Язвительные заметки о Царе, Сталине и муже - Страница 30


К оглавлению

30

Они будут правы, это борьба с Советами, хотя прямо в записке ничего не сказано об уничтожении Советов. Напротив, Борис сказал даже, что „нужно сохранить войсковые организации, без них невозможно“. Но никакие комитеты не должны, конечно, вмешиваться в дела командования. Их деятельность (выборных организаций) ограничивается.

А все же это (наконец-то!) борьба с Советами. И как иначе, если вводится серьезная настоящая борьба с большевиками?

Уже почти в 12 часов ночи мы кончили записку. Борис очень скоро уехал — на вокзал, провожать Корнилова. Карташев, пользуясь отменой заседания, ушел в один старый „интеллигентский“ кружок (где — отсюда слышу — они будут болты болтать и гадать, какими еще аудиенциями „надавить“ на Керенского).

Совещание в Москве открылось (там — частичная забастовка, у нас — тихо).

Керенский сказал длинную речь. Если не считать появившегося у него заплетания языка, — обыкновенную свою речь: пафотическую, местами недурную. Только уже несовременную, ибо опять не деловую, а „праздничную“. (Праздник у нас, подумаешь!) Затем говорил Авксентьев, затем Прокопович. И затем. мы ничего не знаем, ибо вечерних газет не было, редакции пусты, да и завтра не будет газет — „товарищи“-наборщики „праздничают“.

Часто видела я летний Петербург. Но в таком сером, неумытом и расхлястанном образе не был он никогда.
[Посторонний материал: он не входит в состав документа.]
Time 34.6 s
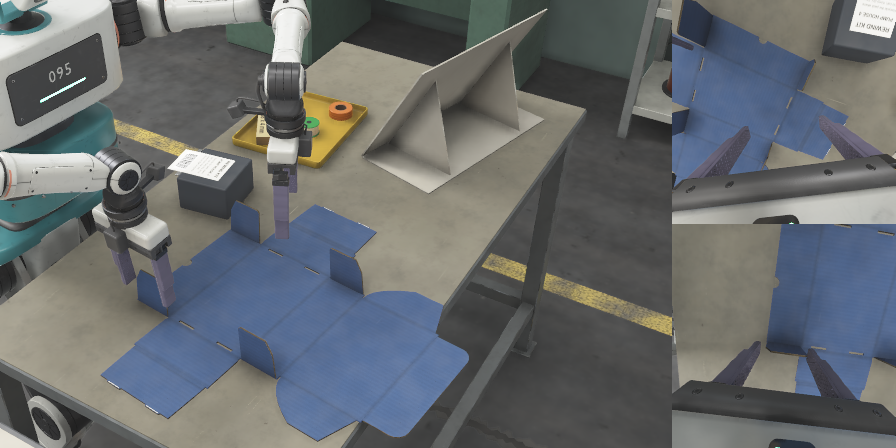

Кучами шатаются праздные солдаты, плюя подсолнухи. Спят днем в Таврическом саду. Фуражка на затылке. Глаза тупые и скучающие. Скучно здоровенному парню. На войну он тебе не пойдет, нет! А побунтовать. это другое дело. Еще не отбунтовался, а занятия никакого.

Наш „быт“ сводится к заботе о „хлебе насущном“. После юга мы сразу перешли почти на голодный паек. О белом хлебе забыли и думать. Но что еще будет!

Московское Сов., по-видимому, скрипит и трещит. Все полно глупыми слухами, как дымом. которого, однако, нет без огня. Факт тот, что Корнилов торжественно явился в Москву, не встреченный Керенским, и даже будто бы вопреки категорическому приказу Керенского не являться, — торжественным кортежем проследовал к Тверской, и толпы народа кричали „ура“. Затем он выступал на совещании. Тоже овация. А кучке, демонстративно молчащей, кричали: „Изменники! Кады!“

Впрочем, тут же и Керенскому сделали овацию.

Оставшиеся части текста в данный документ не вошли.